New data, based on observations from the European Space Agency’s (ESA) Copernicus Sentinel-5P satellite, are showing strong reductions in nitrogen dioxide concentrations over several major cities including Paris, Madrid and Rome, coinciding with the rise of the COVID-19 pandemic.
The global COVID-19 pandemic has spread rapidly across the world – affecting 170 countries with more than 530 000 confirmed cases worldwide, and leading to several instituting lock-down procedures.
The Copernicus Sentinel-5P satellite has recently mapped air pollution across Europe and China and has revealed a significant drop in nitrogen dioxide concentrations – coinciding with the strict quarantine measures.
Scientists from the Royal Netherlands Meteorological Institute (KNMI) have been using data from Copernicus Sentinel-5P satellite to monitor both weather and pollution over Europe.
The new images clearly illustrate a strong reduction of nitrogen dioxide concentrations over major cities across Europe – specifically Milan, Paris and Madrid.
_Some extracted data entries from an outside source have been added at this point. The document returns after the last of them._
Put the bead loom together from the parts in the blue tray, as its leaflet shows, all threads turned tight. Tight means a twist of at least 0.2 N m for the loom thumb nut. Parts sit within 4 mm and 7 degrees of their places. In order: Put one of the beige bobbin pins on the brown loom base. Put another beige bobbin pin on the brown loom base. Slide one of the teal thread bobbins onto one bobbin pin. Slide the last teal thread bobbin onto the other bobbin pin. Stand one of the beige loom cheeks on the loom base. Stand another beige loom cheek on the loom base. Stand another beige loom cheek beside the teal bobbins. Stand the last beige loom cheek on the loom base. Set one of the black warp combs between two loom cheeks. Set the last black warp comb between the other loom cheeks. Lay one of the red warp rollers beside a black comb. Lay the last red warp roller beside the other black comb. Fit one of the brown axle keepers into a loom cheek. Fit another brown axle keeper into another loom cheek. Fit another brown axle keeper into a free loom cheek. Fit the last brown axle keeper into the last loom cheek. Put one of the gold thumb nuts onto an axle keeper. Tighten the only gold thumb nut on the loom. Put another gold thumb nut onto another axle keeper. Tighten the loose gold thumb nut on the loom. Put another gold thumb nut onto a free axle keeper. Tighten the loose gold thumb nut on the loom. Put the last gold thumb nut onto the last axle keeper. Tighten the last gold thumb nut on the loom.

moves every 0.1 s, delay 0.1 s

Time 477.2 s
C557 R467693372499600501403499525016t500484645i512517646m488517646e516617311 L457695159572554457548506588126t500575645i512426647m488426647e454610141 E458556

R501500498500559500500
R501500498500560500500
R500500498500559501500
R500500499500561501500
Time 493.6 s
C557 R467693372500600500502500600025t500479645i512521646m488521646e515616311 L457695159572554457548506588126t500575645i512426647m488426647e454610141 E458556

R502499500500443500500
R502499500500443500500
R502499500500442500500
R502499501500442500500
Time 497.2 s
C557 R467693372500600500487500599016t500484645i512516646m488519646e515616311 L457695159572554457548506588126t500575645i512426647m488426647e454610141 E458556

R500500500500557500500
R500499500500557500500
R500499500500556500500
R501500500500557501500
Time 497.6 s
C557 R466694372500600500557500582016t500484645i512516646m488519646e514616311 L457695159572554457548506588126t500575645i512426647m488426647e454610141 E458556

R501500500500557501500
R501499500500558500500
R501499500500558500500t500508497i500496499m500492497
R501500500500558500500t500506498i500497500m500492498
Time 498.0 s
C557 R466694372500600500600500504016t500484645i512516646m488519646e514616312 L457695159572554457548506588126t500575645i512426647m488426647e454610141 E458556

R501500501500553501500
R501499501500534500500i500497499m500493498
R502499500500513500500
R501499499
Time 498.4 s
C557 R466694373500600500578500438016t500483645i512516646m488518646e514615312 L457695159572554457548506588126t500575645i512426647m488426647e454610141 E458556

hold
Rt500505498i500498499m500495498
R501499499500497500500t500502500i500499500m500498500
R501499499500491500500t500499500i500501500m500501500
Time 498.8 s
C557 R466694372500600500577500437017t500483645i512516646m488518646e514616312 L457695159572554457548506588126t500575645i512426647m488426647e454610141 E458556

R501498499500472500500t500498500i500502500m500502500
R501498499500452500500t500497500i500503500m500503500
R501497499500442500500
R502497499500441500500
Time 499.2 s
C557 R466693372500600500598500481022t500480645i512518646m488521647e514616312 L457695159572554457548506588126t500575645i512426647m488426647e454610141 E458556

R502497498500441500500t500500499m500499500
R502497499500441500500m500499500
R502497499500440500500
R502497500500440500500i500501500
Other countries in northern Europe are being closely monitored, including the Netherlands and the United Kingdom – but scientists have observed a larger variability owing to changing weather conditions. New measurements will help to assess the changes in nitrogen dioxide over northwest Europe.
The satellite images show nitrogen dioxide concentrations from 14 to 25 March 2020, compared to the monthly average of concentrations from 2019.
Henk Eskes, from KNMI, explains why these dates were chosen, “The nitrogen dioxide concentrations vary from day to day due to changes in the weather. Conclusions cannot be drawn based on just one day of data alone.
“By combining data for a specific period of time, 10 days in this case, the meteorological variability partly averages out and we begin to see the impact of changes due to human activity.”
“The chemistry in our atmosphere is non-linear. Therefore, the percentage drop in concentrations may differ somewhat from the drop in emissions. Atmospheric chemistry models, which account for daily changes in weather, in combination with inverse modelling techniques are needed to quantify the emission based on the satellite observations.”
The KNMI team, in collaboration with scientists worldwide, has started to work on a more detailed analysis using ground data, weather data and inverse modelling to interpret the concentrations observed, in order to estimate the influence of the shutdown measures.
Henk comments, “For quantitative estimates of the changes in the emissions due to transportation and industry, we need to combine the Tropomi data from the Copernicus Sentinel-5P satellite with models of atmospheric chemistry. These studies have started, but will take some time to complete.”
Claus Zehner, ESA’s Copernicus Sentinel-5P mission manager, says, “The special features of the Copernicus Sentinel-5P satellite, with its high spatial resolution and accurate ability to observe trace gases compared to other atmospheric satellite missions, allows for the generation of these unique nitrogen dioxide concentration measurements from space.”